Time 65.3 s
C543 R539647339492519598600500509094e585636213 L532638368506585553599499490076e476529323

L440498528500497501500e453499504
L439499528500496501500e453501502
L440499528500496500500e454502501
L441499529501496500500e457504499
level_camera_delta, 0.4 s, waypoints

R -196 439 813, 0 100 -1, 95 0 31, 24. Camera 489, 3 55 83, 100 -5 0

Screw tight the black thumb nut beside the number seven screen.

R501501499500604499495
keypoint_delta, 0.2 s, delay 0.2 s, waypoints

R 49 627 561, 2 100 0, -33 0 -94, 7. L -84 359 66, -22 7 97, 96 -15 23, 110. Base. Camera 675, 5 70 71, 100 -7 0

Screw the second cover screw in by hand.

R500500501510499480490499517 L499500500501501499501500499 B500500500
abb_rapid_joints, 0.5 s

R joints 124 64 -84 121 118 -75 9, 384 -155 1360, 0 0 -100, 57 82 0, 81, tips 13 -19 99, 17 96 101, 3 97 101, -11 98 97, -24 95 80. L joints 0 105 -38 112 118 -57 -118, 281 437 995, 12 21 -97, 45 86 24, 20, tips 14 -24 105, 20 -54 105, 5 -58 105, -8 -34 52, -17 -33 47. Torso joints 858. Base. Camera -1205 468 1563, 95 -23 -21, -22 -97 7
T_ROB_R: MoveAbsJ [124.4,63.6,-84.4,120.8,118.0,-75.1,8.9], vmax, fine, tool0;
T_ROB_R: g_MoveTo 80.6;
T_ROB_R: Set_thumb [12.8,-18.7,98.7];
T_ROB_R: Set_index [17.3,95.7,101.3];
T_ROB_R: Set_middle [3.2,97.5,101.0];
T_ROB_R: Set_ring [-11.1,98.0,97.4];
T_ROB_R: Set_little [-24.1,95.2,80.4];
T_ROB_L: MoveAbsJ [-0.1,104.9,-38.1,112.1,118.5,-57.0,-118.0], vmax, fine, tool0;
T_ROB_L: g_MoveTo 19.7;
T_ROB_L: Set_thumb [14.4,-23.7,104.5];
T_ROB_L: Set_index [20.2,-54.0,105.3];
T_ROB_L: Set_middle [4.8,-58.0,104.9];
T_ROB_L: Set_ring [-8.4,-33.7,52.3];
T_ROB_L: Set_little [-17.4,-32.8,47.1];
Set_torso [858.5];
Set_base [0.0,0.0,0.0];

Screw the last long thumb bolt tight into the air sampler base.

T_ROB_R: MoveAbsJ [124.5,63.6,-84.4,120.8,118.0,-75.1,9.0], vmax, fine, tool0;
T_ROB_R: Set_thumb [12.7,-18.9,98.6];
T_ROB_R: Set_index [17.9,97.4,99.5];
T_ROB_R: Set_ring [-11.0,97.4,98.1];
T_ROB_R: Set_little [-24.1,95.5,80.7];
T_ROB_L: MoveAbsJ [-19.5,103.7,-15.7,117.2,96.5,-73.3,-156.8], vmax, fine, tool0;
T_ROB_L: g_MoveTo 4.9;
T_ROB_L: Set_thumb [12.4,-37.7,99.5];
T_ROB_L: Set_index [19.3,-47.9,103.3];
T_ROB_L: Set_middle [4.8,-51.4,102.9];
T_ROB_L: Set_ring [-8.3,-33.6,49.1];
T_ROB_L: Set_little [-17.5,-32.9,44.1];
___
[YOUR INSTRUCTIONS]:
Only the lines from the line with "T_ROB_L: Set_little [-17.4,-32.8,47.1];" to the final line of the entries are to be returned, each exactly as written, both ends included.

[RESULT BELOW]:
T_ROB_L: Set_little [-17.4,-32.8,47.1];
Set_torso [858.5];
Set_base [0.0,0.0,0.0];

Screw the last long thumb bolt tight into the air sampler base.

T_ROB_R: MoveAbsJ [124.5,63.6,-84.4,120.8,118.0,-75.1,9.0], vmax, fine, tool0;
T_ROB_R: Set_thumb [12.7,-18.9,98.6];
T_ROB_R: Set_index [17.9,97.4,99.5];
T_ROB_R: Set_ring [-11.0,97.4,98.1];
T_ROB_R: Set_little [-24.1,95.5,80.7];
T_ROB_L: MoveAbsJ [-19.5,103.7,-15.7,117.2,96.5,-73.3,-156.8], vmax, fine, tool0;
T_ROB_L: g_MoveTo 4.9;
T_ROB_L: Set_thumb [12.4,-37.7,99.5];
T_ROB_L: Set_index [19.3,-47.9,103.3];
T_ROB_L: Set_middle [4.8,-51.4,102.9];
T_ROB_L: Set_ring [-8.3,-33.6,49.1];
T_ROB_L: Set_little [-17.5,-32.9,44.1];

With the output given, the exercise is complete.